By: Jennifer Martin - email
JACKSON, MS (WLBT) - Van Barfoot is best known in Mississippi for his service in World War II, but he served in the Army for years before those days near Carano, Italy, when he earned his medal of honor.
"I did all my training with the 1st Infantry Division. I think that's probably the greatest thing that ever happened to me."
He had a modified basic training under a World War I vet, then moved on to amphibious training and maneuvers.
"They selected 76 enlisted men and two officers and we were gonna be assigned to Quantico, VA, along with the marine corp and the navy and establish the amphibious force headquarters of the Atlantic fleet."
He worked in Maryland, requestioning homes for the military before joining up with the 157th Infantry, 45th Infantry Division. They headed first to Africa, then to Sicily.
"My unit made the 1st landing on the south side. At the end of the initial landing, the Germans counter attacked, came down the road with armored vehicles and a tank was coming up the hill. We had nothing to fight with except Molotov cocktails. So I jumped down off the bank, got closer to the tank, threw the bottle and it lit. The flame came back and it burned my pants, burned the pants right off of me."
After fighting the Germans off the island, the 45th moved on to Solerno. He remembers one night when his unit was cut off and surrounded by Germans at the Sele River.

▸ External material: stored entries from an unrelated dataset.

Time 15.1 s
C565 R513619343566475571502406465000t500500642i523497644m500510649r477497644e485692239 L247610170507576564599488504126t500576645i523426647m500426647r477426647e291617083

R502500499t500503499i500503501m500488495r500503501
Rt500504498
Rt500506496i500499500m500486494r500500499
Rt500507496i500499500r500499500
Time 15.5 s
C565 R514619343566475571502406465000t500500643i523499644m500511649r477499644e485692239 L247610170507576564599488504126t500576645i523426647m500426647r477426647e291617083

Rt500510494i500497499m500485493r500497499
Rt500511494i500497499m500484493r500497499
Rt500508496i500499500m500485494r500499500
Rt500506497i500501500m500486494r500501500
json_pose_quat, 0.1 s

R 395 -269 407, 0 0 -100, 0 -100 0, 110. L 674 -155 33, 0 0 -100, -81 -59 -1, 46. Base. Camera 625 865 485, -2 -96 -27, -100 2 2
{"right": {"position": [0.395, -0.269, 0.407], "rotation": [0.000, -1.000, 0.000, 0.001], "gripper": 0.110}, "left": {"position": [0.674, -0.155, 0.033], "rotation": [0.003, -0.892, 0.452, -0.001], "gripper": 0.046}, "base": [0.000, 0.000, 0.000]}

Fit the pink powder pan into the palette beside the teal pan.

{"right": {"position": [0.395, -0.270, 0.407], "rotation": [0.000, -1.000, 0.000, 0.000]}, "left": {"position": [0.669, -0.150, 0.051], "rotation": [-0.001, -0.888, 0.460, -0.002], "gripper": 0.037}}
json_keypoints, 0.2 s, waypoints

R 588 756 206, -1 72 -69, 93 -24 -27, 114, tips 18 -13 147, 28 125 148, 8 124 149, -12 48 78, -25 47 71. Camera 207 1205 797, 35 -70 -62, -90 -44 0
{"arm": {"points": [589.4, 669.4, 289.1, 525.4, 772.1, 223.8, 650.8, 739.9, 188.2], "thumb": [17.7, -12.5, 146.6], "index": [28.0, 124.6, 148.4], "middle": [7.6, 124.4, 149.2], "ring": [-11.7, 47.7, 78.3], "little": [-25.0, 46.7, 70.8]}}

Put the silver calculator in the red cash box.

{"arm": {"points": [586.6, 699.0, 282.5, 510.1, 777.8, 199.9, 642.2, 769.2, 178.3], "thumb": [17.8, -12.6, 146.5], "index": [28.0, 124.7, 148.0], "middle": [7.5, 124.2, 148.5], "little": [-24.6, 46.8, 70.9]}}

"I had our troops turn their jackets inside out so it would look more like the German troops and they were as confused as we were. We got on a German truck. We crossed the bridge into the village on the other side. We got off the truck and got into some haystacks until the Germans moved on."
After they fought through the mountains of Solerno, they withdrew and landed on Anzio.
"We got into the ultimate battle. We didn't have any armor except bazookas, rocket launchers, machine guns. We fought a real good battle. The next morning the Germans got hit by some of our aircraft."
They stopped fighting to pick up the wounded and took up a defensive position. They stood their ground against German attacks for four months before they moved to cross the Tiber River near Carano. It was May 23, 1944, a day that would change Van Barfoot's life forever.